Result: Linear scaling from 3 to 20 workers = 6.7x throughput increase.

For Latency (Faster Per-Workflow)¶

1. Minimize State Size:

# ❌ Bad: 100KB state
class OrderState(BaseModel):
    raw_request_json: str  # 95KB
    items: list[dict]

# ✅ Good: 5KB state
class OrderState(BaseModel):
    request_id: str  # Reference, not embed
    items: list[dict]

2. Use In-Memory Persistence (if acceptable):

# For transient workflows (test, prototyping)
persistence = MemoryPersistenceProvider()  # 0ms I/O

3. Reduce Step Count:

# ❌ Bad: 20 tiny steps
steps:
  - name: "Step_1"  # 1ms each
  - name: "Step_2"
  # ... 18 more

# ✅ Good: 5 larger steps
steps:
  - name: "Batch_Process_1_5"  # 5ms
  - name: "Batch_Process_6_10"  # 5ms

Result: 20 steps × 1ms = 20ms total. 5 steps × 5ms = 25ms total, but 15ms saved in overhead.

For Memory Efficiency¶

1. Clear Step Results (if not needed):

def my_step(state: OrderState, context: StepContext):
    # Generate large intermediate result
    result = process_large_dataset(state)

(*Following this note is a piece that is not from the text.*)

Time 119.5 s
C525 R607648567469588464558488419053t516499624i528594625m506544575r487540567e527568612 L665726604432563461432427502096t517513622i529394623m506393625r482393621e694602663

    # Extract only what's needed
    summary = {"count": len(result), "total": sum(result)}

    # Don't return full result (saves memory)
    return summary

2. Use Generators for Large Datasets:

def process_items(state: OrderState, context: StepContext):
    # ❌ Bad: Load all items in memory
    items = db.query("SELECT * FROM items").fetchall()

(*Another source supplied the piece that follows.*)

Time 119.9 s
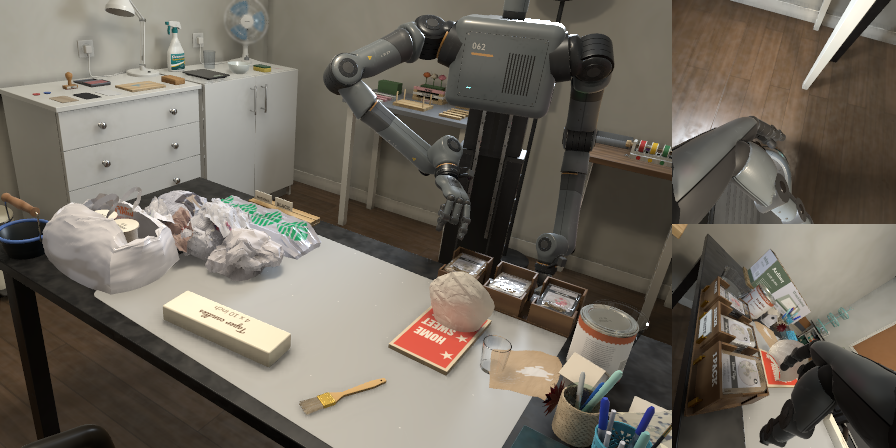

    # ✅ Good: Stream items
    for item in db.query("SELECT * FROM items").stream():
        process(item)

3. Configure Database Pool for memory:

# If memory constrained
persistence = PostgresPersistenceProvider(
    db_url=db_url,
    pool_max_size=10  # Reduce from 50 (saves ~100MB)
)

Performance Monitoring¶

Key Metrics¶

Workflow Execution:

from prometheus_client import Histogram

workflow_duration = Histogram(
    'ruvon_workflow_duration_seconds',
    'Workflow execution duration',
    buckets=[0.1, 0.5, 1, 5, 10, 30, 60]
)

# Measure
with workflow_duration.time():
    await workflow.next_step(user_input={})

Step Execution:

step_duration = Histogram(
    'ruvon_step_duration_seconds',
    'Step execution duration',
    ['step_name'],
    buckets=[0.01, 0.05, 0.1, 0.5, 1, 5]
)

step_duration.labels(step_name="Process_Payment").observe(duration)

Database Operations:

db_query_duration = Histogram(
    'ruvon_db_query_duration_seconds',
    'Database query duration',
    ['operation'],
    buckets=[0.001, 0.005, 0.01, 0.05, 0.1, 0.5]
)

with db_query_duration.labels(operation="save_workflow").time():
    await persistence.save_workflow(workflow_id, workflow_dict)

Grafana Dashboard¶

Panel 1: Throughput

Query: rate(ruvon_workflows_started_total[5m])
Title: Workflows Started/sec
Alert: < 10 workflows/sec (low throughput)

Panel 2: Latency (p50, p95, p99)

Query:
  - histogram_quantile(0.50, ruvon_workflow_duration_seconds_bucket)
  - histogram_quantile(0.95, ruvon_workflow_duration_seconds_bucket)
  - histogram_quantile(0.99, ruvon_workflow_duration_seconds_bucket)
Title: Workflow Latency
Alert: p99 > 10s (slow workflows)

Panel 3: Database Pool Utilization

Query: ruvon_db_pool_active_connections / ruvon_db_pool_max_size
Title: DB Pool Utilization
Alert: > 0.9 (pool exhausted)

Expected Performance Gains¶

Ruvon optimizations provide measurable benefits:

Optimization	Gain	Scenario
uvloop	+50-100% throughput	I/O-bound workflows (API calls, DB queries)
orjson	-30% latency	Large state models (>10KB)
Connection Pooling	+400% efficiency	High concurrency (>50 concurrent workflows)
Import Caching	-90% import overhead	Repeated step function calls

Combined Effect (typical I/O-bound workflow): - Throughput: +120% (2.2x faster) - Latency: -40% (1.67x faster per workflow) - Memory: -20% (more efficient pooling)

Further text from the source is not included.